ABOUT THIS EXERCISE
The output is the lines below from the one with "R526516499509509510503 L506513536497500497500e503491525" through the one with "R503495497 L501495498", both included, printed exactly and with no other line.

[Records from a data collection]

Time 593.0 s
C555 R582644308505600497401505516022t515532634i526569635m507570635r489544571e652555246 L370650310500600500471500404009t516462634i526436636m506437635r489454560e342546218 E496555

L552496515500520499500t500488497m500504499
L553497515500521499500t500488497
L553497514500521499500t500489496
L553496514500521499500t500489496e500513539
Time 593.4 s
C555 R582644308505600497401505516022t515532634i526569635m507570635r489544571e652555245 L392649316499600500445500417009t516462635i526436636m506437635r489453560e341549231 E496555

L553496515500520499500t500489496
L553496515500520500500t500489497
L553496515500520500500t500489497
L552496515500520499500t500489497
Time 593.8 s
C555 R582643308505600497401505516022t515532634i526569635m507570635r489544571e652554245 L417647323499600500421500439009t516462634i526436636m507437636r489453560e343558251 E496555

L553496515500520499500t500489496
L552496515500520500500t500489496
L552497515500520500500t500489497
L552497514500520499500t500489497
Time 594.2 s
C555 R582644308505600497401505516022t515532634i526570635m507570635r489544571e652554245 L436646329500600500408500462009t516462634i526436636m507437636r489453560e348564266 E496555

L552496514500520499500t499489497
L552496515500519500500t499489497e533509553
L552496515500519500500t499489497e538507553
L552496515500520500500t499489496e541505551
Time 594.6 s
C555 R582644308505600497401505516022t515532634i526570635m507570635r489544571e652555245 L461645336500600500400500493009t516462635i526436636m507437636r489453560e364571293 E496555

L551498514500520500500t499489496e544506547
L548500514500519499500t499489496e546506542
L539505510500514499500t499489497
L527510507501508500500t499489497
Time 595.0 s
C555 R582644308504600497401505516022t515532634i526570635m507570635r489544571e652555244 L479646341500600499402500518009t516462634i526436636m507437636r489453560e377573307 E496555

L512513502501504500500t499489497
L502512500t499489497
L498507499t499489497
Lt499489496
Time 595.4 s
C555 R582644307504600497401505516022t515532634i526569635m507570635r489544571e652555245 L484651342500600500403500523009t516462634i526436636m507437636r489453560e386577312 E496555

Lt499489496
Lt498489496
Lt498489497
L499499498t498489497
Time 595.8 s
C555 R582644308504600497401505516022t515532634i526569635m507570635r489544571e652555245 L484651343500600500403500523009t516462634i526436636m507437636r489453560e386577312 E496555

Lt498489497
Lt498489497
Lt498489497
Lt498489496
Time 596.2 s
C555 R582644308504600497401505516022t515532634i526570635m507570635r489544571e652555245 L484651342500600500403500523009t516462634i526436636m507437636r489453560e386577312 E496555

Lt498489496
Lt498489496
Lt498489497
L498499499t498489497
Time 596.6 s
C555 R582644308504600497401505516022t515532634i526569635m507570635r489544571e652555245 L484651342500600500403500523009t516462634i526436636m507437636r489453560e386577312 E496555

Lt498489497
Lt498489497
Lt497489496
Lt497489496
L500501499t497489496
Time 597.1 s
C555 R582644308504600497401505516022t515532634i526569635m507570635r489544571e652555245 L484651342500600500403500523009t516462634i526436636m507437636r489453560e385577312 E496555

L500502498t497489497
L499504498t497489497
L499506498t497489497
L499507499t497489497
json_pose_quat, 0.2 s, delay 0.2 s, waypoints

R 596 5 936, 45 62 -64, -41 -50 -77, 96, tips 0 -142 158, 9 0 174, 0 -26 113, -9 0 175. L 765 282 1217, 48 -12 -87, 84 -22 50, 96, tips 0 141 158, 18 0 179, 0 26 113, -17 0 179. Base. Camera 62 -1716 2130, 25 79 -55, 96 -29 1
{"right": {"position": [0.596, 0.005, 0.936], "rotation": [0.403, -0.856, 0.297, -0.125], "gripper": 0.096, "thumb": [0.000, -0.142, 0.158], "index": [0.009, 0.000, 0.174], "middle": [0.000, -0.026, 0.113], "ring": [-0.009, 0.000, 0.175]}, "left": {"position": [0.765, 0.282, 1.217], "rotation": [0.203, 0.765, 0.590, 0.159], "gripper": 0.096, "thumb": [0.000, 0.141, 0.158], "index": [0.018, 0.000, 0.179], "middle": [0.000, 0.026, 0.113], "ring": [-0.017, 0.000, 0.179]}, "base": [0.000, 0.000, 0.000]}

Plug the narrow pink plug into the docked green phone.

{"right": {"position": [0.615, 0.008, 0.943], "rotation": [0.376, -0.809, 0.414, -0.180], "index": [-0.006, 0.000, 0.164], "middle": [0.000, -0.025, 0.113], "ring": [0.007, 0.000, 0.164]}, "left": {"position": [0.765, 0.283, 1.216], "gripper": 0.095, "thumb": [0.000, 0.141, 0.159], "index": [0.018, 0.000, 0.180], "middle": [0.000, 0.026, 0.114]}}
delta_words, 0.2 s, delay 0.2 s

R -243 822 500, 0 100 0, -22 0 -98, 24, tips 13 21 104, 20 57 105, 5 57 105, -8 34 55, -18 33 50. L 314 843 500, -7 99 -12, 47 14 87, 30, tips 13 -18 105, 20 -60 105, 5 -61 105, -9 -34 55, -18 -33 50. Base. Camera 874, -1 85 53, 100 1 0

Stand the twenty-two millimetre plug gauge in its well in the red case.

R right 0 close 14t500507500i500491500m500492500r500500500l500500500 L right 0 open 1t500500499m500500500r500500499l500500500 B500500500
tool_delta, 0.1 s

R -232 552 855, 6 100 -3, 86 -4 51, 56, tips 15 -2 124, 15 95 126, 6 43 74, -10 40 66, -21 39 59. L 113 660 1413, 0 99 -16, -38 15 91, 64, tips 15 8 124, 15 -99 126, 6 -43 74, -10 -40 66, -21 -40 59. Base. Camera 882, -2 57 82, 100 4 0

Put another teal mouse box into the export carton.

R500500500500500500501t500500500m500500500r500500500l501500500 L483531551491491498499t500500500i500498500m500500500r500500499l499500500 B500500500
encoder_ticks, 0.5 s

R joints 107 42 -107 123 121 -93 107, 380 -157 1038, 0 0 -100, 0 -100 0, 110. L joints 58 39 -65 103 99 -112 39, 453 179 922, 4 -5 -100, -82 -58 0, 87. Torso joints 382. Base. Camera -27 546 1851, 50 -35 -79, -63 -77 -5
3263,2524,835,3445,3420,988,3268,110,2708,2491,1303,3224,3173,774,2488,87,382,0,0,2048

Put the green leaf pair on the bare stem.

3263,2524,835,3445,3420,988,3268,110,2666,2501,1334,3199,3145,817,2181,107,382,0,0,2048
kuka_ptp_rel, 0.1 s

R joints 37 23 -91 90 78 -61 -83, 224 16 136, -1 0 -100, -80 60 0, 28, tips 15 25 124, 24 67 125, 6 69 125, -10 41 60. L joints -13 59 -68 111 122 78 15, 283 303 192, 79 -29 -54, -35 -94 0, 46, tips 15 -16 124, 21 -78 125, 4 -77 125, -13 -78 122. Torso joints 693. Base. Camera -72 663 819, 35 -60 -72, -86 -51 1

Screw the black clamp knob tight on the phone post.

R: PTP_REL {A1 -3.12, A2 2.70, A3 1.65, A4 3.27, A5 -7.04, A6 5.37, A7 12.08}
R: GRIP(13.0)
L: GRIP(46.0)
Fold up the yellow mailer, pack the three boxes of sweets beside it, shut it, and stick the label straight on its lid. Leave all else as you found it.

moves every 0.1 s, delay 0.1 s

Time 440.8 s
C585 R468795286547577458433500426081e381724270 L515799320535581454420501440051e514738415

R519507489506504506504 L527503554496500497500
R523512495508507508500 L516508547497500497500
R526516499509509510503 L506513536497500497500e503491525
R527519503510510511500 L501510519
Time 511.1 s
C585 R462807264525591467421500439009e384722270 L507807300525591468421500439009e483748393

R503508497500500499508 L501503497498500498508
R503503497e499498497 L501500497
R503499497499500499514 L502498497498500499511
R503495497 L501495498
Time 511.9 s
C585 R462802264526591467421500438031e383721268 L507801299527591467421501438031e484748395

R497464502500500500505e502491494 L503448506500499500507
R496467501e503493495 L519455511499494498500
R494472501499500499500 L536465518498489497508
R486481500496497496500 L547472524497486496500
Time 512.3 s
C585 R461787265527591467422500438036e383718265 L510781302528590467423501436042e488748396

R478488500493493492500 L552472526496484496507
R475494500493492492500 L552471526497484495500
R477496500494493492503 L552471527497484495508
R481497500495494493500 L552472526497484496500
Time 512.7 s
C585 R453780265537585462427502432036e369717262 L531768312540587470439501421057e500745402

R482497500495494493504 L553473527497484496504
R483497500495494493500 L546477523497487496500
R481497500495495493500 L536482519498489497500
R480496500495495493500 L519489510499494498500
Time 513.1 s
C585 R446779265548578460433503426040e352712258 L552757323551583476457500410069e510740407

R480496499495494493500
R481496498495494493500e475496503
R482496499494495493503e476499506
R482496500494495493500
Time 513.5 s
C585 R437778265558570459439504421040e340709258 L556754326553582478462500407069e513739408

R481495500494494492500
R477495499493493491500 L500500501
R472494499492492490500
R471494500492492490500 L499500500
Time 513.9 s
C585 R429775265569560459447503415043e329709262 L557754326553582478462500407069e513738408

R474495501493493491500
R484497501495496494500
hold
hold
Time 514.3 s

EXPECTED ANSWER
R526516499509509510503 L506513536497500497500e503491525
R527519503510510511500 L501510519
Time 511.1 s
C585 R462807264525591467421500439009e384722270 L507807300525591468421500439009e483748393

R503508497500500499508 L501503497498500498508
R503503497e499498497 L501500497
R503499497499500499514 L502498497498500499511
R503495497 L501495498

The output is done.